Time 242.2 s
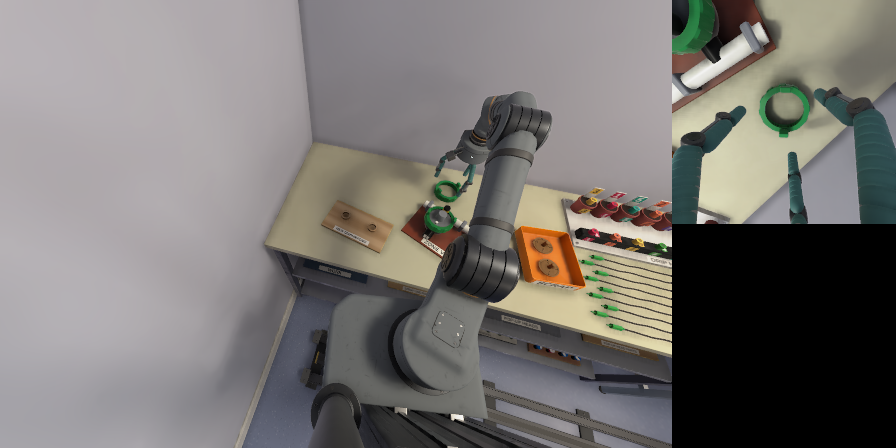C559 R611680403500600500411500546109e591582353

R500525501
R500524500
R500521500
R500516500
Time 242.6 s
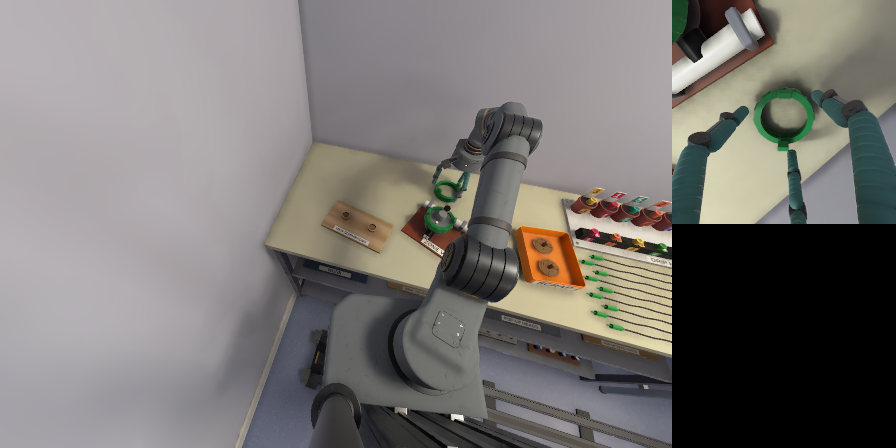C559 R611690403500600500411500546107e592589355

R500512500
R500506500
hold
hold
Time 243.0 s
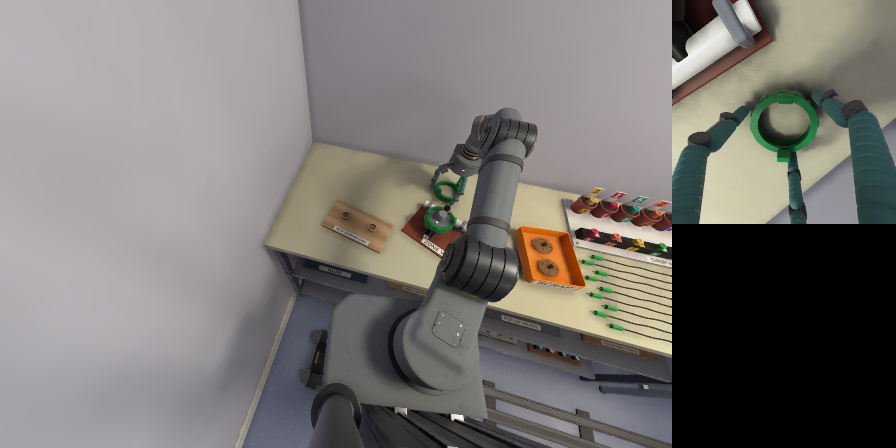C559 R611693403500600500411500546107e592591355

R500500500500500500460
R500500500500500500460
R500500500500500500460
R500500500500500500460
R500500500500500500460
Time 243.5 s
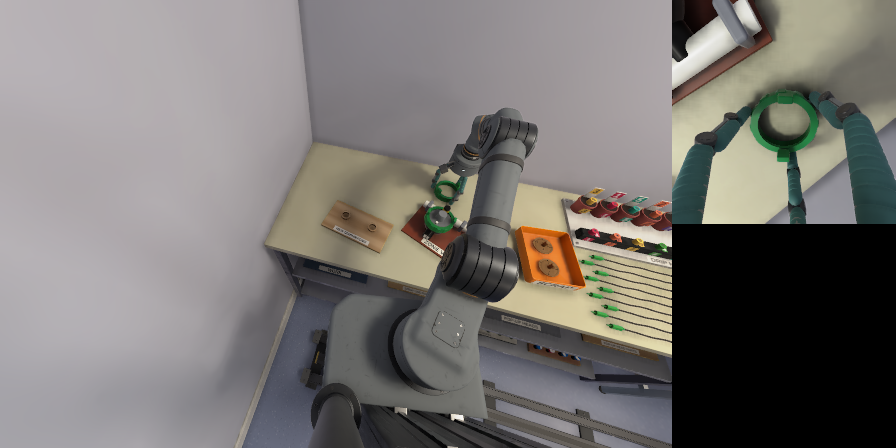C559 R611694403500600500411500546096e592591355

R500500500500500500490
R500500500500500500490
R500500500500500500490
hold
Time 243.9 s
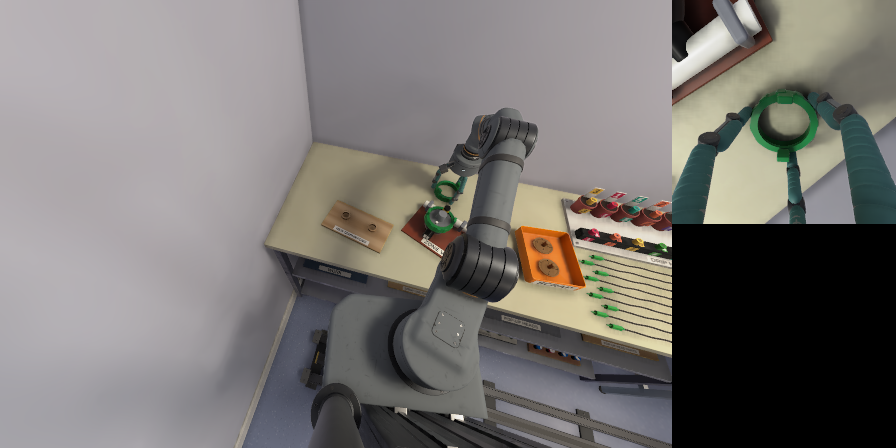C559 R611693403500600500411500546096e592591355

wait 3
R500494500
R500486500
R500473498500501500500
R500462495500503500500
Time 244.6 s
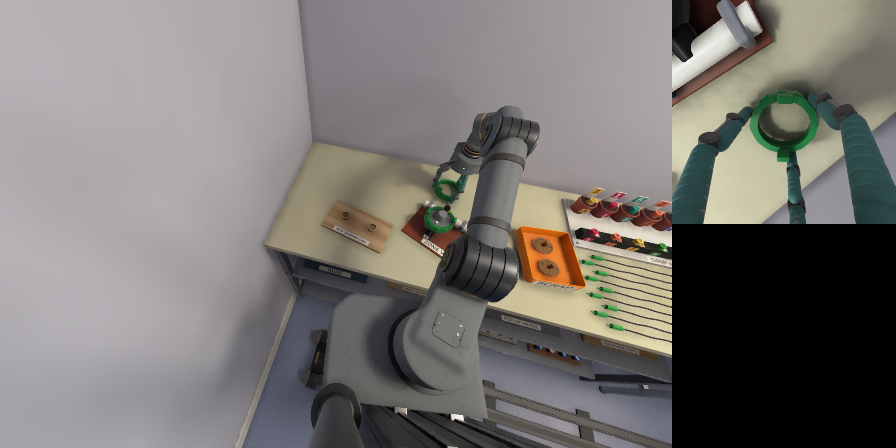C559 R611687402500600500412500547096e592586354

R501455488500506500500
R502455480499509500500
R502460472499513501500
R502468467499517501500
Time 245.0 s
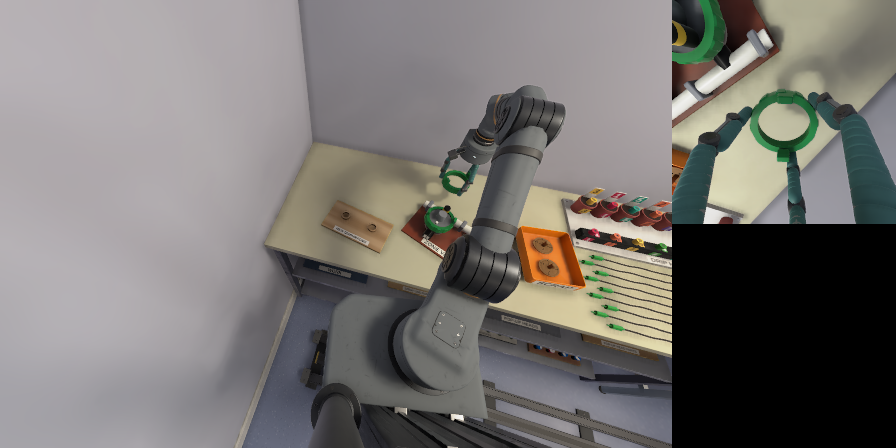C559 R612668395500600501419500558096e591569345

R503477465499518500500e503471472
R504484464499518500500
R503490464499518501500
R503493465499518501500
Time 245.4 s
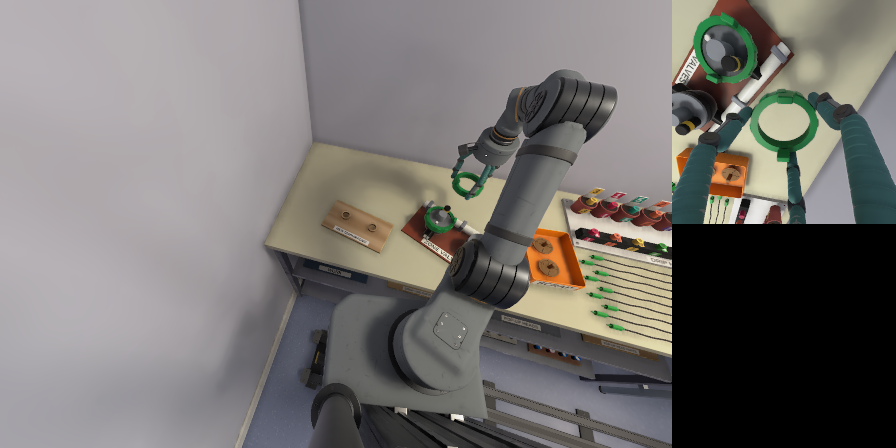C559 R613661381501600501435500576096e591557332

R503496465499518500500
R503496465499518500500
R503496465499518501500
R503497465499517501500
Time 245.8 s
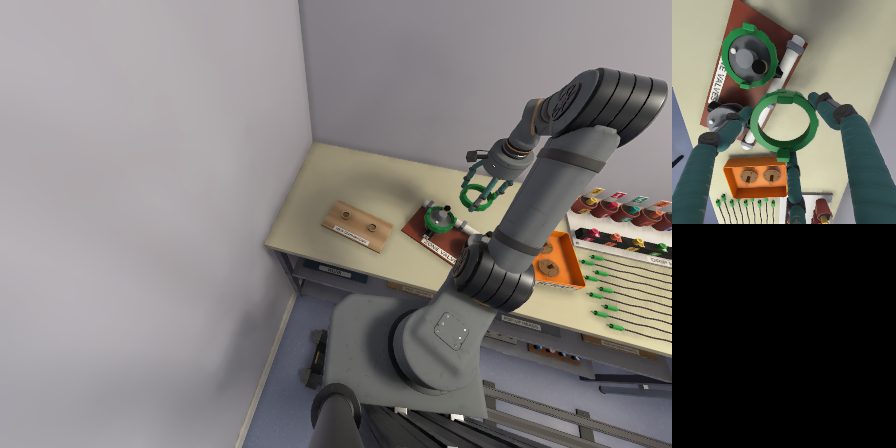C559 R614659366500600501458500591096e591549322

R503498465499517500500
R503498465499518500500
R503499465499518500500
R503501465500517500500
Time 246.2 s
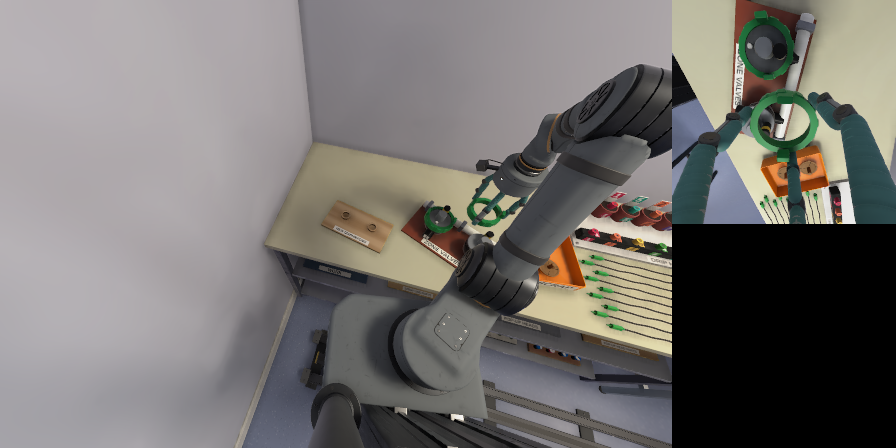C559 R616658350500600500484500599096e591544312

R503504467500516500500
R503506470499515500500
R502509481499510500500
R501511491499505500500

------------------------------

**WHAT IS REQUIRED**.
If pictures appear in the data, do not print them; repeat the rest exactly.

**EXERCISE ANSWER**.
Time 242.2 s
C559 R611680403500600500411500546109e591582353

R500525501
R500524500
R500521500
R500516500
Time 242.6 s
C559 R611690403500600500411500546107e592589355

R500512500
R500506500
hold
hold
Time 243.0 s
C559 R611693403500600500411500546107e592591355

R500500500500500500460
R500500500500500500460
R500500500500500500460
R500500500500500500460
R500500500500500500460
Time 243.5 s
C559 R611694403500600500411500546096e592591355

R500500500500500500490
R500500500500500500490
R500500500500500500490
hold
Time 243.9 s
C559 R611693403500600500411500546096e592591355

wait 3
R500494500
R500486500
R500473498500501500500
R500462495500503500500
Time 244.6 s
C559 R611687402500600500412500547096e592586354

R501455488500506500500
R502455480499509500500
R502460472499513501500
R502468467499517501500
Time 245.0 s
C559 R612668395500600501419500558096e591569345

R503477465499518500500e503471472
R504484464499518500500
R503490464499518501500
R503493465499518501500
Time 245.4 s
C559 R613661381501600501435500576096e591557332

R503496465499518500500
R503496465499518500500
R503496465499518501500
R503497465499517501500
Time 245.8 s
C559 R614659366500600501458500591096e591549322

R503498465499517500500
R503498465499518500500
R503499465499518500500
R503501465500517500500
Time 246.2 s
C559 R616658350500600500484500599096e591544312

R503504467500516500500
R503506470499515500500
R502509481499510500500
R501511491499505500500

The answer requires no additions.